Watson bows out but Djokovic sails on beside the sea-side at Eastbourne
By Ros Satar, in Eastbourne
- Heather Watson reclaims the British No. 2 spot despite falling to Caroline Wozniacki 6-2 3-6 7-5
- Novak Djokovic advances to the Eastbourne final
EASTBOURNE, UK – Heather Watson leaves Eastbourne with some confidence while Novak Djokovic has built up a run of his own as the finals were set.
Watson: ‘It’s been a good week’
Around a week ago, Heather Watson sat in press after a second first round exit at a WTA tour level event, but seemed upbeat that things would click soon. After all she had finished in Roland Garros early but seemed up beat. Certainly happier than when we had last spoken to her in Indian Wells, where the prospect of defending fourth round points seemed insurmountable.
She lost her grip (albeit briefly) on the British No. 2 ranking to close friend Naomi Broady, but she was back on her favourite surface and more importantly, in front of home crowds. That is not to say there was not fervent support for the Guernsey girl at Nottingham or Birmingham but maybe being beside the sea-s-de was the winning formula.
She has been a semi-finalist here before, in 2014 but it was always going to be a tough ask against a player who, like Watson, can make you run for every ball. Even after Wozniacki struggled with a left abdominal muscle strain that impacted her serving, her scrambling skills always forced Watson to go for the extra ball, often leaking frustrating errors.
Yet there was much to take away as positives for Watson. For a start she regains the British No. 2 spot heading into Wimbledon, and is just a few of places adrift of the Top 100, which would set her up for the US Open main draw – so all in all things seem to be moving in the right direction.
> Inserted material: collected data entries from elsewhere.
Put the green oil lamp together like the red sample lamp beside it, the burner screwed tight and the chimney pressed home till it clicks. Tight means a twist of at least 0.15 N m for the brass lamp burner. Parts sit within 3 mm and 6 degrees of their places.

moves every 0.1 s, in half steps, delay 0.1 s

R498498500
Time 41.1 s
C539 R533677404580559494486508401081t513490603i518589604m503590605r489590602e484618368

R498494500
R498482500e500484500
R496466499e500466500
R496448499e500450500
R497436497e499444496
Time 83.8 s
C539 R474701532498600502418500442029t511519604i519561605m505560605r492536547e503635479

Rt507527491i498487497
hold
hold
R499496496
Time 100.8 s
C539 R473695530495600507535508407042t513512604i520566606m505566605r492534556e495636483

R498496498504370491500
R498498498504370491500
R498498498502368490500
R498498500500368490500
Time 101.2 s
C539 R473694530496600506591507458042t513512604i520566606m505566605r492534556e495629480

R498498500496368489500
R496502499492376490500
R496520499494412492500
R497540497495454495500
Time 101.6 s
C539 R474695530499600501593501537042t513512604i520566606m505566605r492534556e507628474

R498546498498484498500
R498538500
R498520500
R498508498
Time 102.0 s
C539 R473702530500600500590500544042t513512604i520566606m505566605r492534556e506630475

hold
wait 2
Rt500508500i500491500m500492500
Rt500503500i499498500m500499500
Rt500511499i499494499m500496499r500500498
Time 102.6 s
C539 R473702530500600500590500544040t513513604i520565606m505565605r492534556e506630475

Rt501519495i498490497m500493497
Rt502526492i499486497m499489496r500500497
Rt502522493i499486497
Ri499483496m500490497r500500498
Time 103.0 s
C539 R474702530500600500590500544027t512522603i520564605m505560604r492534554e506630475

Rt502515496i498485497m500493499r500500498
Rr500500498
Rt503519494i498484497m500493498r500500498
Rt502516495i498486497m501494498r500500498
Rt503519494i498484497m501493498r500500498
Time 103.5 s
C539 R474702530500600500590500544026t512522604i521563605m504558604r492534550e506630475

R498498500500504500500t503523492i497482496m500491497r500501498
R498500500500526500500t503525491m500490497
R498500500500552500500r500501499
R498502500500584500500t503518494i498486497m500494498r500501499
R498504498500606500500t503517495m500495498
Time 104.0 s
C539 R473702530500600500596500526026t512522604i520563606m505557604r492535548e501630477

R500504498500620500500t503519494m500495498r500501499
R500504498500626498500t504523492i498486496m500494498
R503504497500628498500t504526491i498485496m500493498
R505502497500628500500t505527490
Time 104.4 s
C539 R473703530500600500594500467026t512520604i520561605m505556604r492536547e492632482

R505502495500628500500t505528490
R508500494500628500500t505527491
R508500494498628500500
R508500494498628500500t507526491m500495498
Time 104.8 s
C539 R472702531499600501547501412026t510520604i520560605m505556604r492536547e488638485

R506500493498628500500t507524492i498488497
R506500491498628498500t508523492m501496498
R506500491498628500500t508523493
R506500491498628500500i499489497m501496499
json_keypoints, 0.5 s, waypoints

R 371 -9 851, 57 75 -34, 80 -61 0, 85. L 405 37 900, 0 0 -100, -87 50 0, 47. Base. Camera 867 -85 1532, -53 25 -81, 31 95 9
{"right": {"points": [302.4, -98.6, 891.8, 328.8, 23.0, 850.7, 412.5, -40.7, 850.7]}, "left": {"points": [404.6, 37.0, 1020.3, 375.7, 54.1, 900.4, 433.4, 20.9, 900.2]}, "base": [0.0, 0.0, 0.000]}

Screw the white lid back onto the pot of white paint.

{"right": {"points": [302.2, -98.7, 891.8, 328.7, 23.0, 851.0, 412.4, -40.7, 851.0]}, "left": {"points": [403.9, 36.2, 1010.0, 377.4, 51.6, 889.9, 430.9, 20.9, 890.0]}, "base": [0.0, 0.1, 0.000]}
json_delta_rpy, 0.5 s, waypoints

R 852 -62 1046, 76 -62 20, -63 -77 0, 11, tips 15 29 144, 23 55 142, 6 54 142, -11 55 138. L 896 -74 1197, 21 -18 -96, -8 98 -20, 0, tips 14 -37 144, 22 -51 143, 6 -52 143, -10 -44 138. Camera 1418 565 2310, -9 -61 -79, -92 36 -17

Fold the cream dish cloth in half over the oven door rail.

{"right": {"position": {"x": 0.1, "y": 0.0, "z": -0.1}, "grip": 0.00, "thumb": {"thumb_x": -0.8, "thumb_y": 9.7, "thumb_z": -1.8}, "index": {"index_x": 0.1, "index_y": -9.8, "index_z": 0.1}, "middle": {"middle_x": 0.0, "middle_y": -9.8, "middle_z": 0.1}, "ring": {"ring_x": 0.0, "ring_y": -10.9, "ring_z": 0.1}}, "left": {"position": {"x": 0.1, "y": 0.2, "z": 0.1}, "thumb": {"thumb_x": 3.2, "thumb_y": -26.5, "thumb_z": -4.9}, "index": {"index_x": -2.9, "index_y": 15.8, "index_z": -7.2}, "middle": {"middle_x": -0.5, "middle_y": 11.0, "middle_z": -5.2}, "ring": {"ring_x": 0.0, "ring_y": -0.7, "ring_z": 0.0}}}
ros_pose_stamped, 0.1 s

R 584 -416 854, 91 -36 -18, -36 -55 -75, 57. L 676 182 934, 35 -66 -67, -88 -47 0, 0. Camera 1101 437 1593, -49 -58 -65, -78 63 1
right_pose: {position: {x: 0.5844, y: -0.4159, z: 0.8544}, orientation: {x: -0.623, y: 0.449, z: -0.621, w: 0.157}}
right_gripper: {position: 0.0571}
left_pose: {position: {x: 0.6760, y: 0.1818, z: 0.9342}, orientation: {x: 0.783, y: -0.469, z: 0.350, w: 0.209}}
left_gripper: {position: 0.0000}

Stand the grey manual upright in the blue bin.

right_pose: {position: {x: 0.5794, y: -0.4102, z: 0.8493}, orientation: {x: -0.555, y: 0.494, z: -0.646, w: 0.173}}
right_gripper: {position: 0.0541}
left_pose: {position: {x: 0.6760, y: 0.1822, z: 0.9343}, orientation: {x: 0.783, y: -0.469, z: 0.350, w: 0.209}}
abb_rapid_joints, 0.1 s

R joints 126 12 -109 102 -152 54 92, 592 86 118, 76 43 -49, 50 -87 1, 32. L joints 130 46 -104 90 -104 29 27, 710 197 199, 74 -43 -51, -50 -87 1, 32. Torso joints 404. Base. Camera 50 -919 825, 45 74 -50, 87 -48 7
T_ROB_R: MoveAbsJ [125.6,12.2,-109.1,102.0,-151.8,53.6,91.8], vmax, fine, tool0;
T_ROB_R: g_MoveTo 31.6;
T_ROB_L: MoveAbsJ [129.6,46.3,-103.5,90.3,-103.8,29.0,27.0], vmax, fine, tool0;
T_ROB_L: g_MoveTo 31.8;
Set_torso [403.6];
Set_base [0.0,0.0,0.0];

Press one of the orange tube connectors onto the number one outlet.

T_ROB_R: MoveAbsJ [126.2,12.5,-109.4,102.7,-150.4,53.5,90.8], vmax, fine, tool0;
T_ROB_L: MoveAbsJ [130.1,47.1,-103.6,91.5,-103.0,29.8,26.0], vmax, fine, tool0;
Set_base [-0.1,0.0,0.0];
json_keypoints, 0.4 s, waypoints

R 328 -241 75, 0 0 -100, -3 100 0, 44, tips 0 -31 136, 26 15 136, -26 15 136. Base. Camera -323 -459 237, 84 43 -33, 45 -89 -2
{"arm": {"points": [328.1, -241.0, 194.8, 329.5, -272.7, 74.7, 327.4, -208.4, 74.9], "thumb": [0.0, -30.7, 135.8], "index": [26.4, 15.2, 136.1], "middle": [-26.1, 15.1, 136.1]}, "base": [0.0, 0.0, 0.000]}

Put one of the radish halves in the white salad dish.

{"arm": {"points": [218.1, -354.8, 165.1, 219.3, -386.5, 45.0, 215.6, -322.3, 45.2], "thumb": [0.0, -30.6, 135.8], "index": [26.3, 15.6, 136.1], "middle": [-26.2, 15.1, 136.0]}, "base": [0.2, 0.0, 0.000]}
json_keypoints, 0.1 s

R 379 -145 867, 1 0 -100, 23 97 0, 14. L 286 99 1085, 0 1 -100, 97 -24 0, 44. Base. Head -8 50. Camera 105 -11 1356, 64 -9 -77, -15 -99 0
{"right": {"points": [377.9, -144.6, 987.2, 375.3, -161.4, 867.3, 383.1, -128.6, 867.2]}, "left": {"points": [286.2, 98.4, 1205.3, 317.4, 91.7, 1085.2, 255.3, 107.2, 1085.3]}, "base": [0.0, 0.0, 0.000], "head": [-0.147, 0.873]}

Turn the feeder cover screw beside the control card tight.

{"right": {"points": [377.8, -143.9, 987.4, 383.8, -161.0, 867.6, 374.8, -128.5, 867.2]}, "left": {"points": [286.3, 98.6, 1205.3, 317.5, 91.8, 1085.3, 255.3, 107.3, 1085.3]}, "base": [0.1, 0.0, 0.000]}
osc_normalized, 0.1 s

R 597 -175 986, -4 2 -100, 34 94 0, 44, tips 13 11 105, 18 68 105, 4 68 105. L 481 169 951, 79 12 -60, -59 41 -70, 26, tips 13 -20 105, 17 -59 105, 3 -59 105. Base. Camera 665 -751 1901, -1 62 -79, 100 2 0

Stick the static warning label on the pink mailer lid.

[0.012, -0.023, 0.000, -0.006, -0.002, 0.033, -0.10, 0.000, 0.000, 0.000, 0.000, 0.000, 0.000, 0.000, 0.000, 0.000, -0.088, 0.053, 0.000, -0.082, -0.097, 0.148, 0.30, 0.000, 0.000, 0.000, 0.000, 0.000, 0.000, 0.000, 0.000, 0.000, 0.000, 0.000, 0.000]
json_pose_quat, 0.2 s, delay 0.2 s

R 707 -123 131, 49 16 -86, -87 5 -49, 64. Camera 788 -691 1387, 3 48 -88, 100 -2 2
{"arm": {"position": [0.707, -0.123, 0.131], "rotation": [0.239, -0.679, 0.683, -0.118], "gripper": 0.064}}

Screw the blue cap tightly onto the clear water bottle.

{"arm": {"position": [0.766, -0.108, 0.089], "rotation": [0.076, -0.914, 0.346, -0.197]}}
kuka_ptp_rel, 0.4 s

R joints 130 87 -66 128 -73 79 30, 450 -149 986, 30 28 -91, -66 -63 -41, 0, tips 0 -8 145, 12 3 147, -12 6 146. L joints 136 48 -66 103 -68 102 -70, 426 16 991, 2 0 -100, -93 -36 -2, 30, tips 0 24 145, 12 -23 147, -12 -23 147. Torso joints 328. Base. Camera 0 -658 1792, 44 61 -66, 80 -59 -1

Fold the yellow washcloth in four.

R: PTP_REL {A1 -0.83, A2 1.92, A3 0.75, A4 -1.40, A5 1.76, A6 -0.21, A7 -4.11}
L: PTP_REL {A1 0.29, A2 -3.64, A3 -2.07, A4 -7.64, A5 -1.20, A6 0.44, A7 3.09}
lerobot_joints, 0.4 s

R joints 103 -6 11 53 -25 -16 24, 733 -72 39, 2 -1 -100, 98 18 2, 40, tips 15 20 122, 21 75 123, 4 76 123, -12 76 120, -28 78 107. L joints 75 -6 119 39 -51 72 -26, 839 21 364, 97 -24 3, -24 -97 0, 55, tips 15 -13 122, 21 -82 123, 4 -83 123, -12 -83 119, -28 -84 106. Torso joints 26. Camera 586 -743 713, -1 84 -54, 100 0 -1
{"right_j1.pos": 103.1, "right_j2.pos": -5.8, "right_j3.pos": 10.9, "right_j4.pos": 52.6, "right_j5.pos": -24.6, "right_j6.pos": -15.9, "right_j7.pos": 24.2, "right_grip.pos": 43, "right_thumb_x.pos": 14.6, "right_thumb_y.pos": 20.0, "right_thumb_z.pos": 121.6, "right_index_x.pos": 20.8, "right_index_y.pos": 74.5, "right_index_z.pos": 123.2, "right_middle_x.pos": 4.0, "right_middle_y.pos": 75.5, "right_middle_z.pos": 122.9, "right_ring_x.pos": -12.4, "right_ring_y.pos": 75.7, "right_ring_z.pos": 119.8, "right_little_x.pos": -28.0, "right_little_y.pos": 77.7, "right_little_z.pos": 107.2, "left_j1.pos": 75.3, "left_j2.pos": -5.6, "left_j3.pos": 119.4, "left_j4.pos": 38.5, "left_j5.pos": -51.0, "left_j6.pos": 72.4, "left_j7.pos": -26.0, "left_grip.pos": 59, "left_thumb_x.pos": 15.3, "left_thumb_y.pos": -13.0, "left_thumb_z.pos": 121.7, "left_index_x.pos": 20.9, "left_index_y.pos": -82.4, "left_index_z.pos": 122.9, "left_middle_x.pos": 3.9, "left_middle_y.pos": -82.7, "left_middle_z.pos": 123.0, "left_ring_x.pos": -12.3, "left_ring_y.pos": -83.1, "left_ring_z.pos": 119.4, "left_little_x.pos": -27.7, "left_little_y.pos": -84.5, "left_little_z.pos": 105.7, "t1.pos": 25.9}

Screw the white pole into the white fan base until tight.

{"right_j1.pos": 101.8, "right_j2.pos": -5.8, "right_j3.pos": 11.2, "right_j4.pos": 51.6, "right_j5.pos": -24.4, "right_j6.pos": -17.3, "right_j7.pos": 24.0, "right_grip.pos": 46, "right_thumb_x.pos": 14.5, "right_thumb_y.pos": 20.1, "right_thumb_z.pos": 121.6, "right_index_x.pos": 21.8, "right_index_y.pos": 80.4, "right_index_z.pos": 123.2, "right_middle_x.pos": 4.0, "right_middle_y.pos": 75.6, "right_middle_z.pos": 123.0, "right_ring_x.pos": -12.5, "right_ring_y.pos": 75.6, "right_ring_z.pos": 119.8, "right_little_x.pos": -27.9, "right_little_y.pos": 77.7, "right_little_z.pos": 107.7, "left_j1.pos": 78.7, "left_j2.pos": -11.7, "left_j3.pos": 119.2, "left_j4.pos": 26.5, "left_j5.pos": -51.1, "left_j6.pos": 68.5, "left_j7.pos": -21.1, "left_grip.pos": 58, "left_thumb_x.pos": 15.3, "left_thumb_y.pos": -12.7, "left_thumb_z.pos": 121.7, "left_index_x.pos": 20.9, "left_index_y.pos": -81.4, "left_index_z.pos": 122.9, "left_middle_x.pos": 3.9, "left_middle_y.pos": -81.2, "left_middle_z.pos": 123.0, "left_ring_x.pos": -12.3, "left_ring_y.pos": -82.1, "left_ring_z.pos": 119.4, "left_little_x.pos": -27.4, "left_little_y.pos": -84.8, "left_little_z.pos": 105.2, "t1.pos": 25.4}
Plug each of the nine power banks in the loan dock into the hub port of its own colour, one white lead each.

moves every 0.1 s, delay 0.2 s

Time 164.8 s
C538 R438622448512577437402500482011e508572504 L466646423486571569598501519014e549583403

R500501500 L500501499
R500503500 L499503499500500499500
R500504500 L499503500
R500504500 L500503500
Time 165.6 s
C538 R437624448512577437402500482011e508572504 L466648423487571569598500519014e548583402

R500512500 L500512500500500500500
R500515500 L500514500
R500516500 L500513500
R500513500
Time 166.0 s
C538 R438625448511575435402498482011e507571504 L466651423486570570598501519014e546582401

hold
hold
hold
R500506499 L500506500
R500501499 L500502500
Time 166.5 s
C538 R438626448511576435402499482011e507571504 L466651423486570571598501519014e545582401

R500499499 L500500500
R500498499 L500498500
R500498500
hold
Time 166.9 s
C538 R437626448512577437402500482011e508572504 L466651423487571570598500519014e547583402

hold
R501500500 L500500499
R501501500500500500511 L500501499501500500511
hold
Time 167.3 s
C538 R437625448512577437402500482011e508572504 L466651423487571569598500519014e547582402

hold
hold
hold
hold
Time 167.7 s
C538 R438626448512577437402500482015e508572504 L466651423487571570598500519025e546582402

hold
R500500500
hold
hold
She told reporters: “Right now I’m pretty disappointed that I lost. As far as my performance goes, I’m pleased with how I fought back and got myself back into the match. I started a bit — well, not including the first two games, but after that I was a bit slow and heavy to the ball, making a lot of mistakes. Yeah, I’m pleased. It’s been a good week. I’m feeling ready for Wimbledon
“Can’t get away from [the Wimbledon draw], can you (smiling)? Usually I don’t look, but with a Grand Slam you have people messaging you, like social media notifications come up, and so, yeah, I have seen. I’m feeling optimistic, feeling great within myself going into next week. Yeah, I’m looking forward to the challenge.”
Djokovic sails into the Eastbourne final
It continued to be plain sailing for Eastbourne’s special guest star Novak Djokovic, who dealt with the flurries of resistance thrown up by Daniil Medvedev handily. The Russian had the temerity to break Djokovic back in the first set before losing his serve at the end for Djokovic to serve out the first set comfortably.
Djokovic started the second set exactly as he started the first, breaking the Russian in the opening game, although Medvedev stayed toe-to-toe with the Serbian, with no further sniff of a break for either player until Djokovic had a chance to break for the match but could not convert, making no mistake on the second attempt.
There were some worrying moments for his opponent Gael Monfils, with a couple of tumbles tweaking an already injured knee but Djokovic set out what he expects when he faces the No. 2 seed on Saturday.
He told reporters: “He’s such a dynamic player and unpredictable. He’s got an overall game. He’s got a full package, if you want to call it that way. He’s so athletic. He has a big, big serve. Of course moves around the court very well. Plays well at the net, as well. Returns.
“If things come together for him and if he really wants to, you know, perform well that day, he can be really tough. I mean, he can beat anyone, especially with that serve. I mean, if he has a high percentage of first serve, and I have seen today a little bit of the match, current match, and, you know, he serves 130-plus miles regularly, first serve, that’s huge.
“So, you know, it depends a lot on how he feels, how he serves. I have played him many times before, so I have very good head-to-head, but I don’t think we ever played on grass. It would be a first.”
The final between Karolina Pliskova & Wozniacki takes place at 12:15, with Djokovic and Monfils following not before 2pm, all times BST.